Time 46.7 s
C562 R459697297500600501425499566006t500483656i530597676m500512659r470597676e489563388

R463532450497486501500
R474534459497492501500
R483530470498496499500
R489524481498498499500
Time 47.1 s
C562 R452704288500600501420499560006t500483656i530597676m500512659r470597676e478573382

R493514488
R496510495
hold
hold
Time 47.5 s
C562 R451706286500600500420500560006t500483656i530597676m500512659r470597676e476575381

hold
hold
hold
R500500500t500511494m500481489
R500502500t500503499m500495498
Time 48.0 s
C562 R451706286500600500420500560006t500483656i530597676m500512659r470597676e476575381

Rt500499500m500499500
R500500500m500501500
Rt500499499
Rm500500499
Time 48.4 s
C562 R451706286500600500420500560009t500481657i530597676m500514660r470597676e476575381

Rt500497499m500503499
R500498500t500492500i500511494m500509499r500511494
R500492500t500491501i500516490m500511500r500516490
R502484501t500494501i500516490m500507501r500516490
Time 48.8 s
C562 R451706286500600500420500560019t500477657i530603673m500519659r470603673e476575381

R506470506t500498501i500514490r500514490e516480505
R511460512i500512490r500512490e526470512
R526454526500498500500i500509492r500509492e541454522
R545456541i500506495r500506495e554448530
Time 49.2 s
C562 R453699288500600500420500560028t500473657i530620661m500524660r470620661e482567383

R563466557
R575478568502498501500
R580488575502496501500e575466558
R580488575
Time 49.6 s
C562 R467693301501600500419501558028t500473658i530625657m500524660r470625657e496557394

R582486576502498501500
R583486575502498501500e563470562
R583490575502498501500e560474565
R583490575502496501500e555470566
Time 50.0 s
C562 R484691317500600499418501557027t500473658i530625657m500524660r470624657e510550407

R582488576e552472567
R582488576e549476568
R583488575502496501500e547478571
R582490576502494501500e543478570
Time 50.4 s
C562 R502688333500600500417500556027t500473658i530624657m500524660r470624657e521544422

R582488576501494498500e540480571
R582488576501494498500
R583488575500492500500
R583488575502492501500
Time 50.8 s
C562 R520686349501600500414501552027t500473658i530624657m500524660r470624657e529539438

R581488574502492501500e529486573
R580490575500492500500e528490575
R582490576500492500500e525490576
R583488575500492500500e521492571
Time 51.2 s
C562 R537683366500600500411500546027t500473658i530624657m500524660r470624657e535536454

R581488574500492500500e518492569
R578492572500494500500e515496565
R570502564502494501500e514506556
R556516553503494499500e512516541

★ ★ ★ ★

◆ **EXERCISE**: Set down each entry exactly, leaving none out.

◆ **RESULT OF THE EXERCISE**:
Time 46.7 s
C562 R459697297500600501425499566006t500483656i530597676m500512659r470597676e489563388

R463532450497486501500
R474534459497492501500
R483530470498496499500
R489524481498498499500
Time 47.1 s
C562 R452704288500600501420499560006t500483656i530597676m500512659r470597676e478573382

R493514488
R496510495
hold
hold
Time 47.5 s
C562 R451706286500600500420500560006t500483656i530597676m500512659r470597676e476575381

hold
hold
hold
R500500500t500511494m500481489
R500502500t500503499m500495498
Time 48.0 s
C562 R451706286500600500420500560006t500483656i530597676m500512659r470597676e476575381

Rt500499500m500499500
R500500500m500501500
Rt500499499
Rm500500499
Time 48.4 s
C562 R451706286500600500420500560009t500481657i530597676m500514660r470597676e476575381

Rt500497499m500503499
R500498500t500492500i500511494m500509499r500511494
R500492500t500491501i500516490m500511500r500516490
R502484501t500494501i500516490m500507501r500516490
Time 48.8 s
C562 R451706286500600500420500560019t500477657i530603673m500519659r470603673e476575381

R506470506t500498501i500514490r500514490e516480505
R511460512i500512490r500512490e526470512
R526454526500498500500i500509492r500509492e541454522
R545456541i500506495r500506495e554448530
Time 49.2 s
C562 R453699288500600500420500560028t500473657i530620661m500524660r470620661e482567383

R563466557
R575478568502498501500
R580488575502496501500e575466558
R580488575
Time 49.6 s
C562 R467693301501600500419501558028t500473658i530625657m500524660r470625657e496557394

R582486576502498501500
R583486575502498501500e563470562
R583490575502498501500e560474565
R583490575502496501500e555470566
Time 50.0 s
C562 R484691317500600499418501557027t500473658i530625657m500524660r470624657e510550407

R582488576e552472567
R582488576e549476568
R583488575502496501500e547478571
R582490576502494501500e543478570
Time 50.4 s
C562 R502688333500600500417500556027t500473658i530624657m500524660r470624657e521544422

R582488576501494498500e540480571
R582488576501494498500
R583488575500492500500
R583488575502492501500
Time 50.8 s
C562 R520686349501600500414501552027t500473658i530624657m500524660r470624657e529539438

R581488574502492501500e529486573
R580490575500492500500e528490575
R582490576500492500500e525490576
R583488575500492500500e521492571
Time 51.2 s
C562 R537683366500600500411500546027t500473658i530624657m500524660r470624657e535536454

R581488574500492500500e518492569
R578492572500494500500e515496565
R570502564502494501500e514506556
R556516553503494499500e512516541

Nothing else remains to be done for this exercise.